Field data collection started in Nairobi when travel outside Nairobi was restricted due to COVID-19. Data was collected by field teams consisting of a car with driver and a male and female field enumerator. The teams planned their daily routes by gleaning the location of petrol stations from commercial data sources. While driving they would stop at any other station.
At each station one enumerator interviewed the station manager while the other person would enter the data in a Survey123 form. In this manner a station could be surveyed in 20-30 minutes. Below is a sample from the multi-page form that was used.

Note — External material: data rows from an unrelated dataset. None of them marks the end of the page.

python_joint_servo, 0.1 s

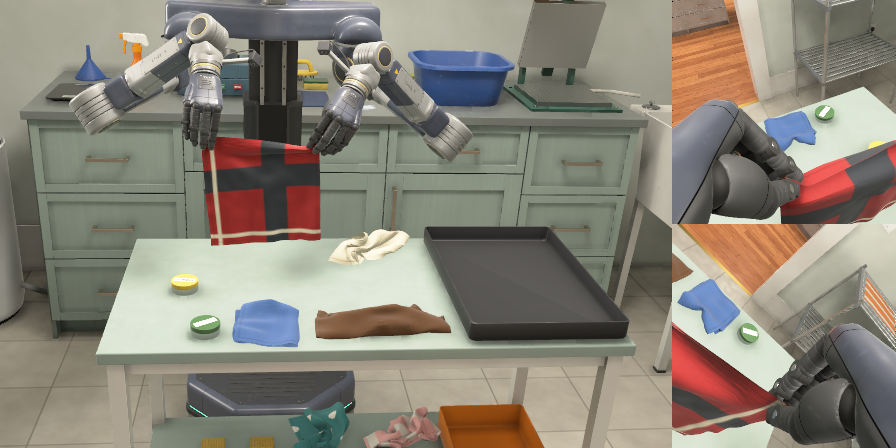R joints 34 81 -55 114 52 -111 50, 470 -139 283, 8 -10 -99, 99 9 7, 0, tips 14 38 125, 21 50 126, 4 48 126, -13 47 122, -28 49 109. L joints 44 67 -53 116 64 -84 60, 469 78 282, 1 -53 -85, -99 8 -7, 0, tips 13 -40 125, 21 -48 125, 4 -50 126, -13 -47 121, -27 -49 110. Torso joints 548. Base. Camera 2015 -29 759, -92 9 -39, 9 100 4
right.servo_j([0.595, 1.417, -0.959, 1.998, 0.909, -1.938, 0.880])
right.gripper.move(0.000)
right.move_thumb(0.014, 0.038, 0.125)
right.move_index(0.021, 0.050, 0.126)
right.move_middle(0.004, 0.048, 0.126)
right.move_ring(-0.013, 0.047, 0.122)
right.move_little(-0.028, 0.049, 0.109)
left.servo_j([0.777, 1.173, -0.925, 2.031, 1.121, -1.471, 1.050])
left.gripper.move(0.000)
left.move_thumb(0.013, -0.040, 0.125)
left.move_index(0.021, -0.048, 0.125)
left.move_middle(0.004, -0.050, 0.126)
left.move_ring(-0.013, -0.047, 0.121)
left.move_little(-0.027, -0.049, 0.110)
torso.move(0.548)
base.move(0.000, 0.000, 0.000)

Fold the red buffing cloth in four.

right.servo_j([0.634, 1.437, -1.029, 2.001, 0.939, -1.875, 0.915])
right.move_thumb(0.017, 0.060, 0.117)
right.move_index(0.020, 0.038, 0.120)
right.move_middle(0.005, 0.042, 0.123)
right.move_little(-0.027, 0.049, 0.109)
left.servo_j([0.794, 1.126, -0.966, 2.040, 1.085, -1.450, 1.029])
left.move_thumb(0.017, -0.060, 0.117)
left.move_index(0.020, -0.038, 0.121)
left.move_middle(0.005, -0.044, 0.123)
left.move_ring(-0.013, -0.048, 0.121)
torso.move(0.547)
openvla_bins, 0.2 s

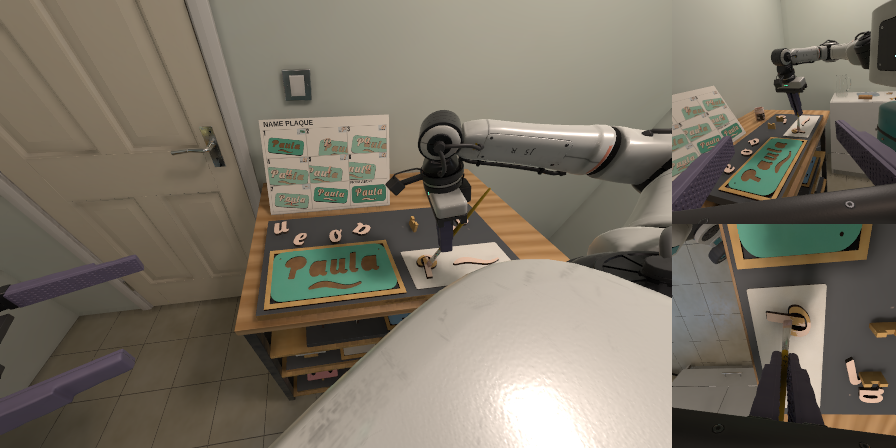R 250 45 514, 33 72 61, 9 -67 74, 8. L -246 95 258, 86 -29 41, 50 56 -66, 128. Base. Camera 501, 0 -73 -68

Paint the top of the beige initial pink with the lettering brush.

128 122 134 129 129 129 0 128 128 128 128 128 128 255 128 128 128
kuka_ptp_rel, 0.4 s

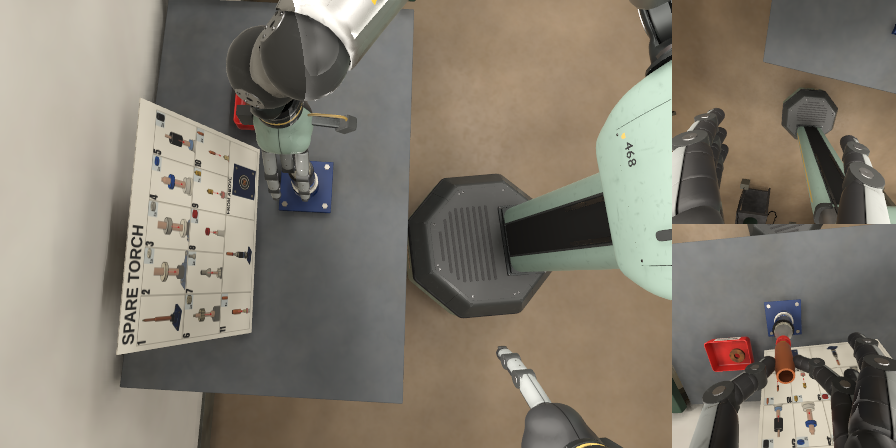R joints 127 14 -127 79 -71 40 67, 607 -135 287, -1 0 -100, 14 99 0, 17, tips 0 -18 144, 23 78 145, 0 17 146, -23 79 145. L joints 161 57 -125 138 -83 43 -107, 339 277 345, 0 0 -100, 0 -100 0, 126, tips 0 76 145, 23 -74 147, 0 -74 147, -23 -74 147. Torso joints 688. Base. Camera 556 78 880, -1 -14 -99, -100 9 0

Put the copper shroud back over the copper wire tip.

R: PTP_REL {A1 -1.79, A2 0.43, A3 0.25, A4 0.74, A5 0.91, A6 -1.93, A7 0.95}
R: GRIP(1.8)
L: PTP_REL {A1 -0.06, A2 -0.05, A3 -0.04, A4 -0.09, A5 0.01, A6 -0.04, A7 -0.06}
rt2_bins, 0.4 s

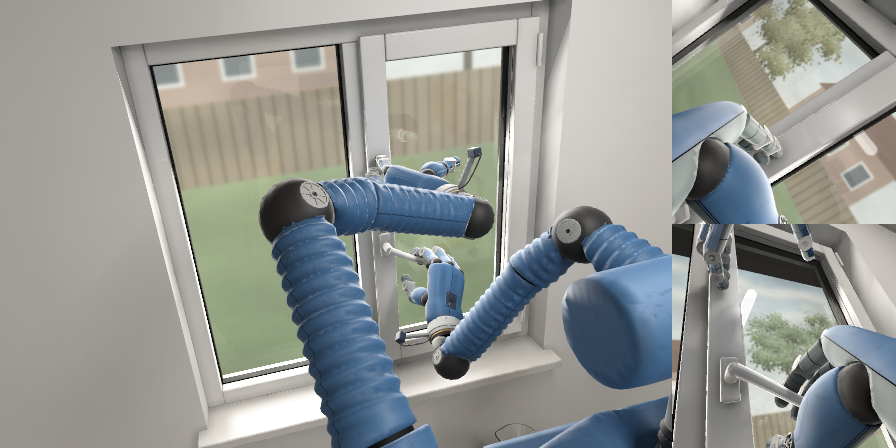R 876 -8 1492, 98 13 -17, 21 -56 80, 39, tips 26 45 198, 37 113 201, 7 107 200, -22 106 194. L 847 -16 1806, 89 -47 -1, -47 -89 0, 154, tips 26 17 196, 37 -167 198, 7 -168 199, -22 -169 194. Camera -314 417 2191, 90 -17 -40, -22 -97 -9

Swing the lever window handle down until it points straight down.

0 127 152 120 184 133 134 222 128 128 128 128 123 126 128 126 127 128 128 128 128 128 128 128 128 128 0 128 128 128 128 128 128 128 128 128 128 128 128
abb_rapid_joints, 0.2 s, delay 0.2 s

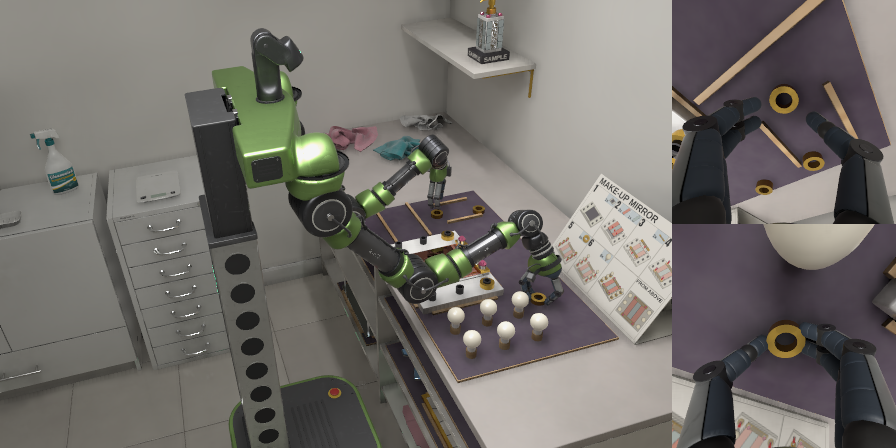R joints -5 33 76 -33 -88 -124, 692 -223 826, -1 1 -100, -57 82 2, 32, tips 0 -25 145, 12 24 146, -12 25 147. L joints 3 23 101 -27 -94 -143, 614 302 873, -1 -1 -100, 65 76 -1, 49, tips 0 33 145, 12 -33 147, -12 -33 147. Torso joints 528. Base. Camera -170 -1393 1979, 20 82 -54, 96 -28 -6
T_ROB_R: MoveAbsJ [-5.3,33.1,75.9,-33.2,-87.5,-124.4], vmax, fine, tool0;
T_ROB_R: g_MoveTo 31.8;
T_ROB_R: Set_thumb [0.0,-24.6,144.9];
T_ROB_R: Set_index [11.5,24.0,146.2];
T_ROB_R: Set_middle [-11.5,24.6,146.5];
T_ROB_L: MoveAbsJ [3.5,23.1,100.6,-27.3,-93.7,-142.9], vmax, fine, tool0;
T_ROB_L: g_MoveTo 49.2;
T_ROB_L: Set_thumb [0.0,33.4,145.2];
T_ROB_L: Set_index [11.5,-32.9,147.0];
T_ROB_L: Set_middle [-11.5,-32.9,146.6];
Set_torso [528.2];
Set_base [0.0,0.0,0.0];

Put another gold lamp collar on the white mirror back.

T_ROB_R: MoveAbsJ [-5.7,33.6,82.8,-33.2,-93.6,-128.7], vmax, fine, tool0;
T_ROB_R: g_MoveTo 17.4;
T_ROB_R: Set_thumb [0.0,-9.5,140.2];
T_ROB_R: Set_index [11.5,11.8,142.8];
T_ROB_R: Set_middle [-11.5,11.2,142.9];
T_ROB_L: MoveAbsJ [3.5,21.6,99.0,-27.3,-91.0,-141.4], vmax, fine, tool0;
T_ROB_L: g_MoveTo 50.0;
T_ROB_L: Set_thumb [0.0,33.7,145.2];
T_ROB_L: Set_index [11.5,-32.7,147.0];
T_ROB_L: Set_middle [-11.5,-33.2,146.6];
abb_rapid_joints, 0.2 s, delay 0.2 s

Survey123 even works in disconnected mode so enumerators could store survey data on their device and submit them when they obtain good Internet connectivity. Back in the office survey results would be viewed and analyzed in Survey123 web. This allowed managers to check on data accuracy, consistency, and completeness. Work progress was monitored, so that corrective action is taken if necessary. Some of this is shown in the screenshot below.
The Survey123 form was designed in a matter of days, even though some improvements had to be made after the Nairobi pilot. Porting data from the old survey to the new one had a few challenges, but these were solved with the help of ArcGIS Pro.
Some of the field enumerators had no experience with GIS and ArcGIS but they got going with a 1-day training and soon became proficient in field data collection. The use of Survey123 was also very intuitive and greatly improved the planning of the field work.
Estimating land size and office space proved tricky even after the units were changed to acres. Mapping these as polygon features could have offered a solution, but time was a constraint.
An initial compliance assessment was performed after completing the field data collection. The results indicate that most petrol retail stations in Kenya are non-compliant with the requirements of KS2504:2014. The initial data need verification, but EPRA needs to act fast. The good news is that they have a GIS database that facilitates this.
EPRA received training on ArcGIS and technical documentation that enables them to maintain the GIS database and build web maps and apps in support of their operations. Below is a sample app that shows the distribution of tier 1, 2, and 3 station in Nairobi in its surroundings.
It shows that tier 2 and 3 stations are predominant in Nairobi County and that that tier 1 stations are predominant in other counties. We hope that you will soon be able to access this data and information via EPRA, the official source. Meanwhile, consider using ArcGIS Survey123 for your own field data collection in support of your business operations.